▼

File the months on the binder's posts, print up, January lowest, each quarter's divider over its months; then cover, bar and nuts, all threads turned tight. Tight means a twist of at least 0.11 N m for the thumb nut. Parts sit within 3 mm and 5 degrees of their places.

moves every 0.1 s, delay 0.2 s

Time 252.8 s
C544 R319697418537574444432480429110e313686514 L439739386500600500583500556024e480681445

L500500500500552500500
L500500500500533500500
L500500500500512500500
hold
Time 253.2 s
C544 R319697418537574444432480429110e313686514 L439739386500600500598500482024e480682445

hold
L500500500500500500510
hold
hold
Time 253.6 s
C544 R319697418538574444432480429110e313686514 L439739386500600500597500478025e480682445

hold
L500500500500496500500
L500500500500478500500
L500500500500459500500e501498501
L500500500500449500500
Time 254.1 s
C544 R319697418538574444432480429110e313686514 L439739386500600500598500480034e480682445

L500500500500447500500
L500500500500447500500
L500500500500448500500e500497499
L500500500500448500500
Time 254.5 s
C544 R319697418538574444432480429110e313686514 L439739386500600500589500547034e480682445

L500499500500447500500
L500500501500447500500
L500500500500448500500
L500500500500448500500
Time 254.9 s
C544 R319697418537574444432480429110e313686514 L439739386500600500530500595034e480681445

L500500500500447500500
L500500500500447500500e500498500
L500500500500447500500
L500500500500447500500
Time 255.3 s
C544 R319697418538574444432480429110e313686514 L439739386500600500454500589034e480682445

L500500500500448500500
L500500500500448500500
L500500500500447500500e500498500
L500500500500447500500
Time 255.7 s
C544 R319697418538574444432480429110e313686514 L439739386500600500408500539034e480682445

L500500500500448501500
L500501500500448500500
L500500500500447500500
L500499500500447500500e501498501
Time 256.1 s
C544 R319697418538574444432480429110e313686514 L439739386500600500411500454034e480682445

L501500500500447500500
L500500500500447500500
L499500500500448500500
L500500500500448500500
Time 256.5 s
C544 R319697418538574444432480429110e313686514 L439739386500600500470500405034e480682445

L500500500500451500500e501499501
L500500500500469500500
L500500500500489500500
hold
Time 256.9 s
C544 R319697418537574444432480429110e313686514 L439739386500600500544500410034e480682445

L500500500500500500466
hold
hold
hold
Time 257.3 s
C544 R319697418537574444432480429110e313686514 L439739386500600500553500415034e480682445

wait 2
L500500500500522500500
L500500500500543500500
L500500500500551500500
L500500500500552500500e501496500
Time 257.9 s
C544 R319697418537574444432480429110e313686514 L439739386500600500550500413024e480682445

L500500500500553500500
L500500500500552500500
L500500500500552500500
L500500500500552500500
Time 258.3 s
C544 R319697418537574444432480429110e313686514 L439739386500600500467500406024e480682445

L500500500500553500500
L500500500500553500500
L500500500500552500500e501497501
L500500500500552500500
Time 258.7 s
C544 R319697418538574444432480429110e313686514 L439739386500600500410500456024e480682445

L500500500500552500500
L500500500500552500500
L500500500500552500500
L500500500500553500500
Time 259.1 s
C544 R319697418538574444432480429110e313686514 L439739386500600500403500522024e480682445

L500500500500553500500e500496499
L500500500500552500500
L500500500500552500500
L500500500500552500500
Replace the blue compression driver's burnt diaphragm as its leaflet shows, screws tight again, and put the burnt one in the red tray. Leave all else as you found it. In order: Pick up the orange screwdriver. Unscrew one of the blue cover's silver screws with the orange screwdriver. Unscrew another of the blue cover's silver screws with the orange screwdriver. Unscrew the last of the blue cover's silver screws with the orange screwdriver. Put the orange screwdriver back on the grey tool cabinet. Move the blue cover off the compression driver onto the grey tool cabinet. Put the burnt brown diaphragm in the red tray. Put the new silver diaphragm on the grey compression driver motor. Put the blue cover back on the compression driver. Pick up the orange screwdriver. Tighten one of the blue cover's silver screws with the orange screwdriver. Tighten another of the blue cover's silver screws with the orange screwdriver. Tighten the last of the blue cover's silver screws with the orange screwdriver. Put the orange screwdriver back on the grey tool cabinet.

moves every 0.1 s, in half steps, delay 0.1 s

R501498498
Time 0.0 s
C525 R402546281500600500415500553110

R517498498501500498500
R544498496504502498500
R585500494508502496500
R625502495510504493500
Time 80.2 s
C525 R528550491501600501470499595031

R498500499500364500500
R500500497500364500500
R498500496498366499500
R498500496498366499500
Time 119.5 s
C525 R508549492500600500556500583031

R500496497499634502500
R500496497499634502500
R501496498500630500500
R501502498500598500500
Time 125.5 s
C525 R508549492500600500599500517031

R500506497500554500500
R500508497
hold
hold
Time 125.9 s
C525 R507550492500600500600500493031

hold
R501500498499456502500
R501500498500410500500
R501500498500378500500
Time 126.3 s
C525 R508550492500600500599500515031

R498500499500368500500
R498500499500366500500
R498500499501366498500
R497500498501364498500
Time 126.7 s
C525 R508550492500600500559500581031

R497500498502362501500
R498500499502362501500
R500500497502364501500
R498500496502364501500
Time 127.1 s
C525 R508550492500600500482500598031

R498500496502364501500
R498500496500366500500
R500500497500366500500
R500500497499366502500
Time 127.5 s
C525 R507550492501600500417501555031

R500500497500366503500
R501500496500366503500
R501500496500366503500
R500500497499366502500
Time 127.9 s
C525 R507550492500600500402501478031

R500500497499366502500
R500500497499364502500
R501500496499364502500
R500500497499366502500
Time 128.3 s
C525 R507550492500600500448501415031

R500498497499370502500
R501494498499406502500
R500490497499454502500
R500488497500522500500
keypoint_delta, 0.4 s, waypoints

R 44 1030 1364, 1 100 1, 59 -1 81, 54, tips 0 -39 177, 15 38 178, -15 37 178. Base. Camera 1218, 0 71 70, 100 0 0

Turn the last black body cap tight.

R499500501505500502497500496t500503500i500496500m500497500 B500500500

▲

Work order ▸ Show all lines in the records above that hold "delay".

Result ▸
moves every 0.1 s, delay 0.2 s
moves every 0.1 s, in half steps, delay 0.1 s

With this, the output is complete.